Based on the training set data, we found it advantageous to transform age using function F before building the prediction model. Using the inverse of function F, we transformed the linear part of the regression model into the DNA methylation age. Function F was as follows (toddler.age was set to 48 months):
F(age)=log(age+1)−log(toddler.age+1)ifage≤toddler.age
F(age)=(age−toddler.age)/(toddler.age+1)ifage>toddler.age
The child-specific biological age prediction1 model was established through sure independence screening combined with multivariate linear modeling based on the elastic net algorithm. First, we used sure independence screening (implemented in the R package ‘SIS’) [20] to reduce the dimensionality of the ~21,000 β values in the datasets. This step was taken because variable selection methods (e.g., lasso, LARS, SCAD) do not perform well when the dimension of the predictor variable p is much larger than the sample size n.
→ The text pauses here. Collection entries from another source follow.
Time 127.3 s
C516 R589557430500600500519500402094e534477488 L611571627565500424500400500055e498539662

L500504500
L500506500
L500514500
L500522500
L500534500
Then, an elastic net regression model (implemented in the glmnet R function) [21] was used to regress a transformed model of age based on 111 β values in the training data. The elastic net approach is a combination of traditional lasso and ridge regression methods, emphasizing model sparsity while appropriately balancing the contributions of correlated variables. The glmnet function requires the user to specify two parameters (alpha and lambda). Since we used an elastic net predictor, alpha was set to 0.48, and lambda was set to 0.000954 based on 10-fold cross-validation of the training data (via the R function cv.glmnet).